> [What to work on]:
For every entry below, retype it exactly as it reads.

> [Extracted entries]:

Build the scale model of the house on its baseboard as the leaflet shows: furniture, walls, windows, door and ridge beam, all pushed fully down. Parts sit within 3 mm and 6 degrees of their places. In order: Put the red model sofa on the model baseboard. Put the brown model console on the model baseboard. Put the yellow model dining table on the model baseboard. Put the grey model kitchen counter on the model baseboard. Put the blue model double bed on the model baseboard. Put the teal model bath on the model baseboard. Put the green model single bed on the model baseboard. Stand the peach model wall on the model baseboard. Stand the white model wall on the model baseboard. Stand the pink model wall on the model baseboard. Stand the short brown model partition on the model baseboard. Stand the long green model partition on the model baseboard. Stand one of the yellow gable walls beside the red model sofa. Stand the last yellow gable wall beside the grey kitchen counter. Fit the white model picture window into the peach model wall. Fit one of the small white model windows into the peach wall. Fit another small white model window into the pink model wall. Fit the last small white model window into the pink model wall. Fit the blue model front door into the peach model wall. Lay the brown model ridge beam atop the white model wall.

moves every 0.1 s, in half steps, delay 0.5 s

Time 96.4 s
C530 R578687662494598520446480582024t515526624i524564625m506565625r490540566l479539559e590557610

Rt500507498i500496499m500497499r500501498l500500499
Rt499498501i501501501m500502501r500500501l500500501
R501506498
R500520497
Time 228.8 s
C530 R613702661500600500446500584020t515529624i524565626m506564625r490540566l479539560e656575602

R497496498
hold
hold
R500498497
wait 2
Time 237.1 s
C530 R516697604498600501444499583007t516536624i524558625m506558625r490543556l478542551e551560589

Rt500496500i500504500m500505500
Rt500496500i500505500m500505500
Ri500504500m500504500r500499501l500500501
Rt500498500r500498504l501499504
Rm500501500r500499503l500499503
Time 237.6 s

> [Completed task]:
Build the scale model of the house on its baseboard as the leaflet shows: furniture, walls, windows, door and ridge beam, all pushed fully down. Parts sit within 3 mm and 6 degrees of their places. In order: Put the red model sofa on the model baseboard. Put the brown model console on the model baseboard. Put the yellow model dining table on the model baseboard. Put the grey model kitchen counter on the model baseboard. Put the blue model double bed on the model baseboard. Put the teal model bath on the model baseboard. Put the green model single bed on the model baseboard. Stand the peach model wall on the model baseboard. Stand the white model wall on the model baseboard. Stand the pink model wall on the model baseboard. Stand the short brown model partition on the model baseboard. Stand the long green model partition on the model baseboard. Stand one of the yellow gable walls beside the red model sofa. Stand the last yellow gable wall beside the grey kitchen counter. Fit the white model picture window into the peach model wall. Fit one of the small white model windows into the peach wall. Fit another small white model window into the pink model wall. Fit the last small white model window into the pink model wall. Fit the blue model front door into the peach model wall. Lay the brown model ridge beam atop the white model wall.

moves every 0.1 s, in half steps, delay 0.5 s

Time 96.4 s
C530 R578687662494598520446480582024t515526624i524564625m506565625r490540566l479539559e590557610

Rt500507498i500496499m500497499r500501498l500500499
Rt499498501i501501501m500502501r500500501l500500501
R501506498
R500520497
Time 228.8 s
C530 R613702661500600500446500584020t515529624i524565626m506564625r490540566l479539560e656575602

R497496498
hold
hold
R500498497
wait 2
Time 237.1 s
C530 R516697604498600501444499583007t516536624i524558625m506558625r490543556l478542551e551560589

Rt500496500i500504500m500505500
Rt500496500i500505500m500505500
Ri500504500m500504500r500499501l500500501
Rt500498500r500498504l501499504
Rm500501500r500499503l500499503
Time 237.6 s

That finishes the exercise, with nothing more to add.